MMS • RSS
Posted on nosqlgooglealerts. Visit nosqlgooglealerts

Even though database solutions have evolved over time, developers are constantly seeking solutions that are flexible, easily scalable, and provide real-time analytics.
TiDB, which is an advanced distributed SQL database developed by PingCAP, claims to solve all these problems for developers. Its biggest selling point is that it offers a compelling blend of horizontal scalability, MySQL compatibility, and real-time analytics capabilities.
Competitors like CockroachDB lack a built-in real-time analytics engine. While MongoDB does support basic analytics capabilities, it may encounter difficulties when handling complex analytical workloads or extremely large datasets.
The concept behind TiDB, as described by Ed Huang, the co-founder and chief technology officer at PingCAP, originated nearly a decade ago from the challenges he personally encountered in leveraging databases.
Back then, he was employed by a startup where he managed database clusters heavily reliant on MySQL at the time.
“Our business operations were deeply tied to relational databases due to their complex logic. However, our data was growing rapidly, necessitating sharding (a technique that spreads data across numerous MySQL instances),” Huang said in an exclusive interview with AIM.
This meant every few months, the database size would double, requiring them to rebalance and move data constantly.
TiDB is Inspired by Google
Huang reveals that this was when he came across two Google papers, which served as an inspiration for TiDB (where ‘Ti’ stands for Titanium).
“About ten years ago, I came across Google’s papers on Spanner and F1—new SQL databases that offer traditional SQL interfaces but are incredibly scalable under the hood. I realised this was the direction we needed to go—a solution that could handle our scaling needs without sacrificing SQL functionality,” Huang said.
Hence, by merging the strengths of distributed or NoSQL databases with those of traditional databases, Huang aimed at creating a new database that application developers would embrace.
“We saw this integration as the future after being inspired by these research papers. This led us to embark on an open-source project to develop a new database from scratch, ensuring compatibility with MySQL. Our extensive experience with MySQL also motivated us to initiate what would become TiDB,” Huang added.
TiDB Architecture
The overall architecture of TiDB is decoupled into two layers: the storage layer and the key value layer. “I’m really proud to say that I wrote the first line of code for TiDB. We built it completely from scratch, forming a brand new community around it,” Huang said.
TiDB’s architecture is designed to manage extensive datasets while accommodating both transactional and analytical workloads seamlessly.
It has a distributed key-value storage system similar to databases like Cassandra or MongoDB, ensuring data is stored across multiple servers for scalability and resilience against failures.
“Another notable aspect of TiDB is its capability to handle both OLTP (Online Transaction Processing) and MySQL-compatible workloads, as well as OLAP (Online Analytical Processing) or analytics workloads concurrently.

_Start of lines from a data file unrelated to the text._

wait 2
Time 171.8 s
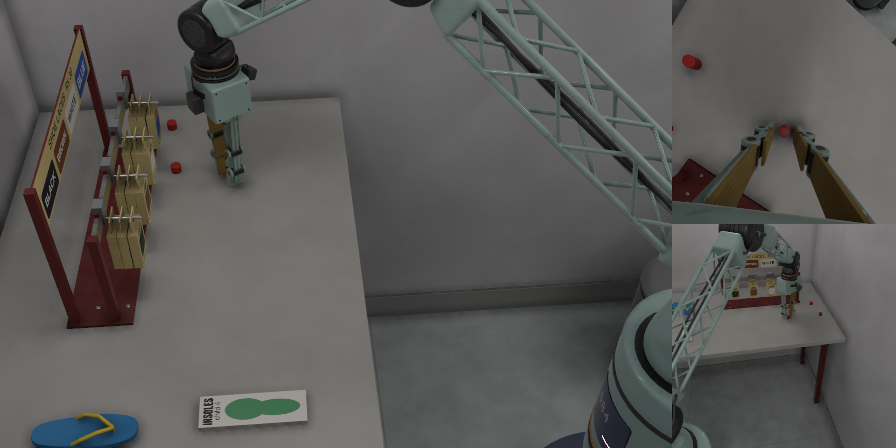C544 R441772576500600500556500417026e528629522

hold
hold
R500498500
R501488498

“This is made possible by its dual storage engine architecture within the storage layer. One is the key-value-packed TiKV storage engine, optimised for transactional processing. There’s another storage engine known as TiFlash, designed specifically for handling analytics queries efficiently,” Huang added.
Databricks Loves TiDB
Over 3,000 customers currently leverage TiDB, hundreds of whom are PingCAP’s paying customers. Some notable users of TiDB include Databricks, Airbnb, LinkedIn, Dailymotion, and Capcom.
Huang reveals the US remains the biggest market for TiDB, however, companies in other geographies also leverage the open-source database.

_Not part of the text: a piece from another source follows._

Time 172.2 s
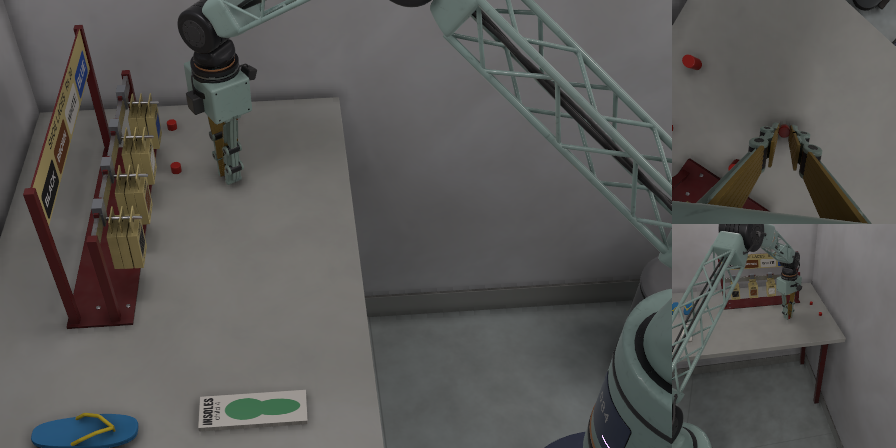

“Databricks is one of our biggest adopters in the US. Actually, all of Databricks’ metadata is supported by TiDB. Another big customer we have in the US is Pinterest. Currently, we manage hundreds of terabytes of data for Pinterest, assisting them in migrating from HBase to TiDB,” Huang revealed.
TiDB sees higher adoption among customers using legacy NoSQL databases. Most of the customers paying for TiDB services are from the Banking, Finance, Security and Insurance (BFSI) sector.

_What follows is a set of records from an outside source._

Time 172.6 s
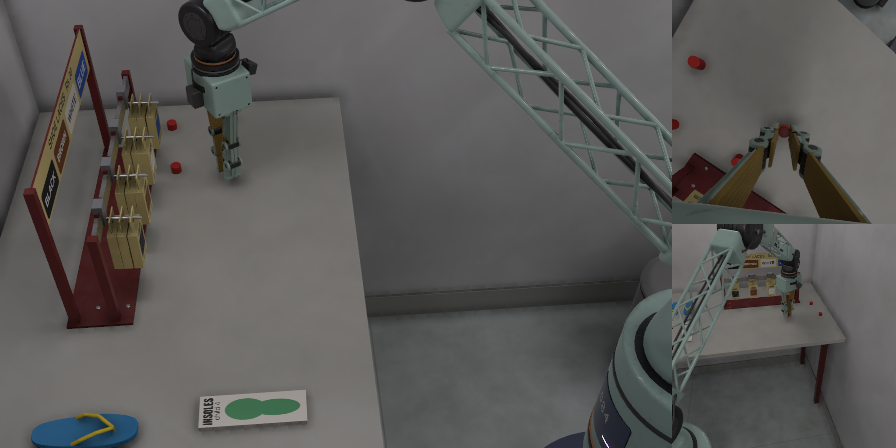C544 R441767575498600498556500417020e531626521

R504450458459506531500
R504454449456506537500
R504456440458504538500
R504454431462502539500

“In the past, companies relied on Oracle, MySQL, or other legacy databases. Nowadays, with the shift towards mobile platforms, data volumes have significantly increased, posing challenges for infrastructure, especially in sectors like finance,” Huang said.
These industries often have extensive legacy code built on SQL, making it difficult to transition to NoSQL interfaces seamlessly.
“They still require SQL compatibility for their codebase but now need scalability and robust data consistency at financial-grade levels. Japan’s largest payment company relies on TiDB. We also see great adoption in the e-commerce and gaming industry,” Huang added.
TiDB in India
Flipkart, one the largest e-commerce companies in India, revealed in a blogpost they have leveraged TiDB to scale to 1 million QPS. The e-commerce giant also faced scaling challenges which were met by vertically scaling the MySQL cluster. However, they saw TiDB as the solution.
“Flipkart has been using TiDB as a hot store in production since early 2021 for moderate throughput levels of 60k reads and 15k writes at DB level QPS. We set out to demonstrate the feasibility of using TiDB as a hot SQL data store for use cases with very high QPS and low latency requirements for the first time,” the company said in the blog post.
“Another large logistics company in India is also our customer, they are managing terabytes of data and using our real-time analytics capability. We also have a few SaaS companies using our cloud service,” Huang said.
India is home to many high-growth cloud-native companies that could benefit from TiDB. Moreover, TiDB’s real-time analytical capabilities could be an attractive prospect for many SaaS companies.
“They prefer not to establish multiple data warehouses or utilise various data sources separately for analytics. Our goal is to offer a unified platform where they can use a single system to gain real-time insights seamlessly. As far as I know, other databases like MongoDB or CockroachDB do not come with a real-time analytics engine,” he concluded.